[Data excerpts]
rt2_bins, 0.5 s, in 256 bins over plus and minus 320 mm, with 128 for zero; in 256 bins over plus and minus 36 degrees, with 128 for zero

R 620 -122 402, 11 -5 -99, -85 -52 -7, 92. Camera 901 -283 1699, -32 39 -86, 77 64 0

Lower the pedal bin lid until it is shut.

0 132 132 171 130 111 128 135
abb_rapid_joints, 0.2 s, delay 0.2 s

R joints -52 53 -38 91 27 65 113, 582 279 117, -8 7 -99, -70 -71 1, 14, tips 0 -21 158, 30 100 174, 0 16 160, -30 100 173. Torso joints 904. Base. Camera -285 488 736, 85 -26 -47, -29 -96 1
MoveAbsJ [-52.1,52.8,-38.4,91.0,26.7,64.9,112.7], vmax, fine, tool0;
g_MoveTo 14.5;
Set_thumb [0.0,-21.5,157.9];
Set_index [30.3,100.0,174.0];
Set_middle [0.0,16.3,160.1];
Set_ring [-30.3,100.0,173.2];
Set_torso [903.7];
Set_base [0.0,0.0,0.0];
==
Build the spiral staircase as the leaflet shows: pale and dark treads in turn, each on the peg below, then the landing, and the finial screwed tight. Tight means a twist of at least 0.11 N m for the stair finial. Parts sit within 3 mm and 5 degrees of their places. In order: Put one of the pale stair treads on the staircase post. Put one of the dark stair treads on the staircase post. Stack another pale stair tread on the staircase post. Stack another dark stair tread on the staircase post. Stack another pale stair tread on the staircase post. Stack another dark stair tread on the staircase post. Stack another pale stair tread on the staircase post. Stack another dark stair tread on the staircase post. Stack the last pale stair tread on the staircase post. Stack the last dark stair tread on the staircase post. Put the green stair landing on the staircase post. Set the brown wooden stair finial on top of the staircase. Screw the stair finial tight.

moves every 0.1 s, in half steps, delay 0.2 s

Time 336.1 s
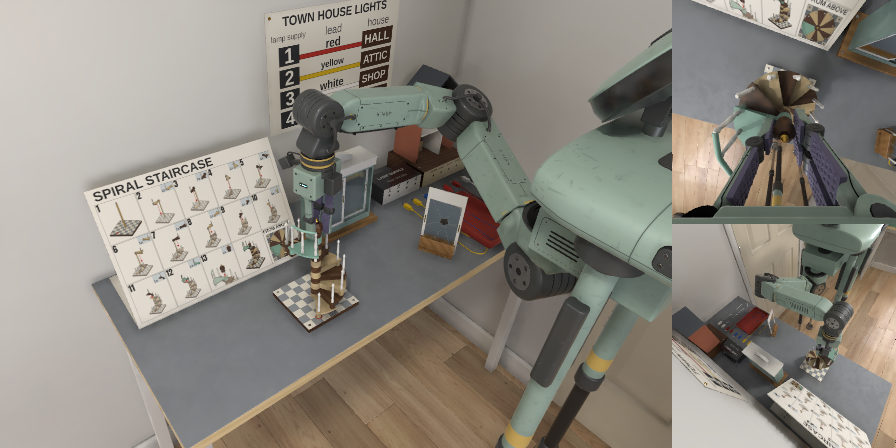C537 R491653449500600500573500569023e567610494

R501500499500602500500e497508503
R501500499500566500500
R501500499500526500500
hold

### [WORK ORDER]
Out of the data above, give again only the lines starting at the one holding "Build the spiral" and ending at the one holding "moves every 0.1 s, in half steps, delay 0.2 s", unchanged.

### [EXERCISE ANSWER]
Build the spiral staircase as the leaflet shows: pale and dark treads in turn, each on the peg below, then the landing, and the finial screwed tight. Tight means a twist of at least 0.11 N m for the stair finial. Parts sit within 3 mm and 5 degrees of their places. In order: Put one of the pale stair treads on the staircase post. Put one of the dark stair treads on the staircase post. Stack another pale stair tread on the staircase post. Stack another dark stair tread on the staircase post. Stack another pale stair tread on the staircase post. Stack another dark stair tread on the staircase post. Stack another pale stair tread on the staircase post. Stack another dark stair tread on the staircase post. Stack the last pale stair tread on the staircase post. Stack the last dark stair tread on the staircase post. Put the green stair landing on the staircase post. Set the brown wooden stair finial on top of the staircase. Screw the stair finial tight.

moves every 0.1 s, in half steps, delay 0.2 s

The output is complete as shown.